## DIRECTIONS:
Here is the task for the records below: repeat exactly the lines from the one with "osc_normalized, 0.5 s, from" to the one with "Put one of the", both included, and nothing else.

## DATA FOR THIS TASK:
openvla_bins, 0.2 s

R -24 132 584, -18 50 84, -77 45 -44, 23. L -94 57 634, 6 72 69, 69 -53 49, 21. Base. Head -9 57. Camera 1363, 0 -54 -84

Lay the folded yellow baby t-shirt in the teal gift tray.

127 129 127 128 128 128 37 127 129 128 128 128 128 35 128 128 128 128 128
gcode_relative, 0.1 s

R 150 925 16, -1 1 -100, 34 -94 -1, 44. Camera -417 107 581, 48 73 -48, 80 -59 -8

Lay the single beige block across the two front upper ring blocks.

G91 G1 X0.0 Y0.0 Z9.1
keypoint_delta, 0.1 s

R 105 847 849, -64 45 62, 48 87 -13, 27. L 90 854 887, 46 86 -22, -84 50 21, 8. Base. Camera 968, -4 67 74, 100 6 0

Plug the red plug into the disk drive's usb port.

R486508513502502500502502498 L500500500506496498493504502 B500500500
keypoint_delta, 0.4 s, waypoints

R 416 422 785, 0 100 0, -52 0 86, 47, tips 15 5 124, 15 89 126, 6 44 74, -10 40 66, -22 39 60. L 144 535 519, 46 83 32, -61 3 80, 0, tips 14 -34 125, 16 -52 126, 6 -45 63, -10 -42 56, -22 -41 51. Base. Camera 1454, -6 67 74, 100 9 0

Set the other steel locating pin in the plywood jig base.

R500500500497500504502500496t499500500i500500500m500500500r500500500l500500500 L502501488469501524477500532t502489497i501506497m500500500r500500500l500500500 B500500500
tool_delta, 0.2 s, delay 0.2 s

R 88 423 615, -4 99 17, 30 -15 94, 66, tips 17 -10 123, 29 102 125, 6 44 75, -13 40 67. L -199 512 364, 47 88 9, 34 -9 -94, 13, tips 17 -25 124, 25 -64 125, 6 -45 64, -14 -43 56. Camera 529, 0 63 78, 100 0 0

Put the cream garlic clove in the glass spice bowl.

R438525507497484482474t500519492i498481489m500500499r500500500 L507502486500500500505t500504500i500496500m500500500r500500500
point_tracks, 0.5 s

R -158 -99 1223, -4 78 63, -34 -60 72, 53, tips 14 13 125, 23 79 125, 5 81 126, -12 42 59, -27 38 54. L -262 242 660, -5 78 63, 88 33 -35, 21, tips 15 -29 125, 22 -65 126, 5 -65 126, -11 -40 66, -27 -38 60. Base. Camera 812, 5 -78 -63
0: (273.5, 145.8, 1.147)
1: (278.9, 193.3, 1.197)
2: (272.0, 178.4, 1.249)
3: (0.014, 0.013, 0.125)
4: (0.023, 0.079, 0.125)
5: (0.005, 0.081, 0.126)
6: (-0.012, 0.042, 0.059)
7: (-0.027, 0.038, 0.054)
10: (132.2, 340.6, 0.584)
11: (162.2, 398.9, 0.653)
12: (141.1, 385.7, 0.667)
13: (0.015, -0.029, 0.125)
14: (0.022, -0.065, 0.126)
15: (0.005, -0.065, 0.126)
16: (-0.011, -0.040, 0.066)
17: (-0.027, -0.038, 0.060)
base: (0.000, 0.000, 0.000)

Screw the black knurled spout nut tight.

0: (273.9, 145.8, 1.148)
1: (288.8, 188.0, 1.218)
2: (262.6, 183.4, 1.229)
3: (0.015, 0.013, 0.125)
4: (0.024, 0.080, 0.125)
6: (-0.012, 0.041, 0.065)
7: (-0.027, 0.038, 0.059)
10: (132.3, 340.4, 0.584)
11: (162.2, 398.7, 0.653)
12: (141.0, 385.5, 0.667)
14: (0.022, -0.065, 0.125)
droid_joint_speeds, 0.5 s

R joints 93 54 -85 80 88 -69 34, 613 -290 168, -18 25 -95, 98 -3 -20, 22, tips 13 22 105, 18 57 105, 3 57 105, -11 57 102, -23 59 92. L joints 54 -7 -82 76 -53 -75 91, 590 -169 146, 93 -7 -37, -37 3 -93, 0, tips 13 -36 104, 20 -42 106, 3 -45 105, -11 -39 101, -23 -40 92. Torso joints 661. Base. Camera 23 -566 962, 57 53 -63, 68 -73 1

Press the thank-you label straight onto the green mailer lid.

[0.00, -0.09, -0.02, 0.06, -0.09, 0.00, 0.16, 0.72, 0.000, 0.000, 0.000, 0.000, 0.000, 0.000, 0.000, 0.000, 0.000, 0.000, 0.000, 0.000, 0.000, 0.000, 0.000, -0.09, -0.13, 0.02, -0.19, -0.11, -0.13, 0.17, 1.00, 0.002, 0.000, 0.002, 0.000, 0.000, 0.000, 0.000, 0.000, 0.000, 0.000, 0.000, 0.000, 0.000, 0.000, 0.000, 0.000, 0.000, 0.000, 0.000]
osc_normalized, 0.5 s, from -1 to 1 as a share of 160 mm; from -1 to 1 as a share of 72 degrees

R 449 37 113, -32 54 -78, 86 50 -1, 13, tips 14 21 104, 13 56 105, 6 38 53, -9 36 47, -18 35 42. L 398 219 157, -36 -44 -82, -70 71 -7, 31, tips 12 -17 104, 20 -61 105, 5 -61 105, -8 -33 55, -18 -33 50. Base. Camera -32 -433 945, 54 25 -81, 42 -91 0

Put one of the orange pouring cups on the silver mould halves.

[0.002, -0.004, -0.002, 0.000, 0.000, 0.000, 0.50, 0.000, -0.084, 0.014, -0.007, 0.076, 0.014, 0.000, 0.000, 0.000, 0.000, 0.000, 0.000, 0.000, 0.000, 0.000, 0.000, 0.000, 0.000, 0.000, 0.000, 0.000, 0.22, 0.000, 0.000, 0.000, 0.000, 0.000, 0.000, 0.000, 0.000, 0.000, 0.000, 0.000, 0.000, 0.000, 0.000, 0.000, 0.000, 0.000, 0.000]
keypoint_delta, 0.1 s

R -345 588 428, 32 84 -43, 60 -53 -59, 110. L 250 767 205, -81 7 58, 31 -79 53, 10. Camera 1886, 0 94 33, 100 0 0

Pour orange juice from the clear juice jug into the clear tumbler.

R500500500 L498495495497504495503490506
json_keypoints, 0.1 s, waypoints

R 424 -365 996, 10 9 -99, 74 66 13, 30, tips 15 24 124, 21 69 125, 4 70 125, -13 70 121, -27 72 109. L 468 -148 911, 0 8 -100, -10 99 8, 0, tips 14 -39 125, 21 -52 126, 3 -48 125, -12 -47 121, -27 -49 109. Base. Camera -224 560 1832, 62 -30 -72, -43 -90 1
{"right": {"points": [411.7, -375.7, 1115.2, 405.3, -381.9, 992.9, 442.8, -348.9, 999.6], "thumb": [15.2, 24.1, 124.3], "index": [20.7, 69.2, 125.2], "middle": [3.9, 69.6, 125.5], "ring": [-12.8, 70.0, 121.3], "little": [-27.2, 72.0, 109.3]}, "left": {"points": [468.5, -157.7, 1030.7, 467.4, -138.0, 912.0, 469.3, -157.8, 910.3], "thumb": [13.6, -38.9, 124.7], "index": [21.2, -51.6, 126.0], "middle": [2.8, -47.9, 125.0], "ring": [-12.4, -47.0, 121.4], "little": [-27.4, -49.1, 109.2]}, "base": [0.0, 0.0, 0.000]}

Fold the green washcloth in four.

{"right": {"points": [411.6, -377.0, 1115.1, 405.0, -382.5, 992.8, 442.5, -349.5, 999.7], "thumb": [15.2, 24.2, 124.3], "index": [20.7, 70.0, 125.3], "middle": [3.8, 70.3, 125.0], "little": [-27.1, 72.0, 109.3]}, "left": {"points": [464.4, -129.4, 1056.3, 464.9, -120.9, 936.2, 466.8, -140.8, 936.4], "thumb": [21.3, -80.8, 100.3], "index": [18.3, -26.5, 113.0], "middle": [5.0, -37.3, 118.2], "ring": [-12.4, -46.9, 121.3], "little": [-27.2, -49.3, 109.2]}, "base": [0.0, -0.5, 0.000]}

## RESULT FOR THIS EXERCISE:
osc_normalized, 0.5 s, from -1 to 1 as a share of 160 mm; from -1 to 1 as a share of 72 degrees

R 449 37 113, -32 54 -78, 86 50 -1, 13, tips 14 21 104, 13 56 105, 6 38 53, -9 36 47, -18 35 42. L 398 219 157, -36 -44 -82, -70 71 -7, 31, tips 12 -17 104, 20 -61 105, 5 -61 105, -8 -33 55, -18 -33 50. Base. Camera -32 -433 945, 54 25 -81, 42 -91 0

Put one of the orange pouring cups on the silver mould halves.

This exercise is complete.